An Ecole Polytechnique Fédérale de Lausanne (EPFL) release reports that the challenge is to reduce the instabilities deep within in the interior of the plasma so that they do not amplify, while at the same time allowing the reactor to continue to function normally.

It is thus necessary to work within the specific configuration of these fusion reactors, where the plasma is strongly confined by a magnetic field. By adjusting an antenna that emits electromagnetic radiation, Jonathan Graves and his colleagues from EPFL’s Center for Research in Plasma Physics were able to quench the instabilities, when they appear, in the precise region where they are forming and without perturbing the rest of the installation.

The release notes that the physicists first conducted simulations to verify the extent to which specific radiation frequencies and locations of application would suppress the growth of instabilities. Then they carried out tests to confirm their calculations. The beauty of their approach is that they were able to use antennas which are used as part of the system to heat the plasma and which are already present in the Joint European Torus (JET), the largest reactor currently in use.

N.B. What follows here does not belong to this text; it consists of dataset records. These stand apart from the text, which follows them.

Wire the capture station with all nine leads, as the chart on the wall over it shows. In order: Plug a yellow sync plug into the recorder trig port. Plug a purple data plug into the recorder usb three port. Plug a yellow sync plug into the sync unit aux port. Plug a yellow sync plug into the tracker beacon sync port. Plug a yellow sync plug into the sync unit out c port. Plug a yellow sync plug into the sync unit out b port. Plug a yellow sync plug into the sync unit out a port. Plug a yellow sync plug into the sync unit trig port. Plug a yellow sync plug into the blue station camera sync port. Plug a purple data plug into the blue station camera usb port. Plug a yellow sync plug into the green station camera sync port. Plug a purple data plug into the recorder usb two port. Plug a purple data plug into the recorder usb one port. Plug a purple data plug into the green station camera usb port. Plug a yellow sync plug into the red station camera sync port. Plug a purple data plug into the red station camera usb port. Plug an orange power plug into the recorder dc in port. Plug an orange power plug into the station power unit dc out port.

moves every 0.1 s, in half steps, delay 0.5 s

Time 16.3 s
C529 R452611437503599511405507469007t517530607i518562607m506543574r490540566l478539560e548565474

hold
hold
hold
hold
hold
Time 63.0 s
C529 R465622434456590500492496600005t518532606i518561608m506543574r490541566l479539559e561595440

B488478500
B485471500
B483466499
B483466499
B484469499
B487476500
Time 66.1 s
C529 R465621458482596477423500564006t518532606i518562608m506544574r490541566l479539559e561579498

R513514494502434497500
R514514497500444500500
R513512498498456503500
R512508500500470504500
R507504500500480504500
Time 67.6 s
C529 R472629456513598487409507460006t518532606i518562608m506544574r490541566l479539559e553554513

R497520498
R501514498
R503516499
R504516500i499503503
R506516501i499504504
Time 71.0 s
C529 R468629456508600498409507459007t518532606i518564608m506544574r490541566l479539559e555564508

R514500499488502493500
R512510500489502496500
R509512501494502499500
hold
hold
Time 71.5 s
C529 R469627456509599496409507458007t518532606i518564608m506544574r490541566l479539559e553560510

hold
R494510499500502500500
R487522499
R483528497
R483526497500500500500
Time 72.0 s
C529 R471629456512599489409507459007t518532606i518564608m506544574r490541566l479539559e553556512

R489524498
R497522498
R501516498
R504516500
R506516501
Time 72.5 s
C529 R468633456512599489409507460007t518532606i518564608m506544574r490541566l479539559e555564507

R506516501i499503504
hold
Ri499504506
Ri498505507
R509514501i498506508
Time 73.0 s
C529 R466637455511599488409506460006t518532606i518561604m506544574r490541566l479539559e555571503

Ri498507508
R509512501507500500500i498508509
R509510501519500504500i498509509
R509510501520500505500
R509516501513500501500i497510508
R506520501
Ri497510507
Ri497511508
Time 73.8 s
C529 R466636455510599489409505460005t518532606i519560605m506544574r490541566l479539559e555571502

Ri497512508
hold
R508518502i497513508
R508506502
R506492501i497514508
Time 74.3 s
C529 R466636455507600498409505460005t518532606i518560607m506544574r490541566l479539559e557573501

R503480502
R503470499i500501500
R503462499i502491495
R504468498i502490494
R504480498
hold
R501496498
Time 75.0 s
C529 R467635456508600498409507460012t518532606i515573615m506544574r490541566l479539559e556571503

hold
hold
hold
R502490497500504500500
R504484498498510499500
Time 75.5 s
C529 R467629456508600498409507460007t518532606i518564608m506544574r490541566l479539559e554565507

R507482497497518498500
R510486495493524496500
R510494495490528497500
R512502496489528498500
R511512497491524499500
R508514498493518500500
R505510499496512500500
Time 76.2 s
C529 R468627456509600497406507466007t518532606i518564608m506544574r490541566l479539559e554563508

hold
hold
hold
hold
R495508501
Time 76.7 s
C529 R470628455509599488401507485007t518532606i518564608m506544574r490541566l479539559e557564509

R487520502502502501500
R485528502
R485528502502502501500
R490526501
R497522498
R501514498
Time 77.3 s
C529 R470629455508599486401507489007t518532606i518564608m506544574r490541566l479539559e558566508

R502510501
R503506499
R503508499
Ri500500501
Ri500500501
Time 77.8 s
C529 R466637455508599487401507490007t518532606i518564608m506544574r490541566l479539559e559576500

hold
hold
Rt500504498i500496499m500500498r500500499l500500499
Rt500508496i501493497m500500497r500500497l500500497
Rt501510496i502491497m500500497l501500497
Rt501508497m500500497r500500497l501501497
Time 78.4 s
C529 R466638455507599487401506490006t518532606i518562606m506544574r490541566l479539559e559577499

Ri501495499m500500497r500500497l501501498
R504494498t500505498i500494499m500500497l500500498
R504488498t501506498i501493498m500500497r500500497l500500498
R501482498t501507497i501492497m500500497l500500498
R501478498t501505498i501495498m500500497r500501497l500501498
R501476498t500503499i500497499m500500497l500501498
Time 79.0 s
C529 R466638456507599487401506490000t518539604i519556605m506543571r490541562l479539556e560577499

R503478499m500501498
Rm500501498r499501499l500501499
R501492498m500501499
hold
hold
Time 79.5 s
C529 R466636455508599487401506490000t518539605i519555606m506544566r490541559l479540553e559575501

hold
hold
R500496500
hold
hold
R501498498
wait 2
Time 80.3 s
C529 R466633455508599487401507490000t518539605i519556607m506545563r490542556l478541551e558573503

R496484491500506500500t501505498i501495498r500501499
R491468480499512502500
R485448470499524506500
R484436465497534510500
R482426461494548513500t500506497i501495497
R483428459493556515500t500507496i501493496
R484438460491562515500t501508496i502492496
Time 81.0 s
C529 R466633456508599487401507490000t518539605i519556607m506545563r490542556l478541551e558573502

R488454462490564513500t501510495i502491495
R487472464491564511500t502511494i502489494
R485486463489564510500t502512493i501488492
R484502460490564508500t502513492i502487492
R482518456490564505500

The release also points out that, surprisingly, the simulations and the tests showed that heating and instability suppression can be combined, by aiming the radiation slightly off-center in the plasma.

The next step will be to add a detector system that will make it possible to neutralize instabilities in real time over longer time periods. These improvements can then be implemented in the ITER fusion reactor, currently in development in Southern France.

— Read more in J. P. Graves et al., “Control of magnetohydrodynamic stability by phase space engineering of energetic ions in tokamak plasmas,” Nature Communications 3 (10 January 2012), article no. 624 (doi:10.1038/ncomms1622)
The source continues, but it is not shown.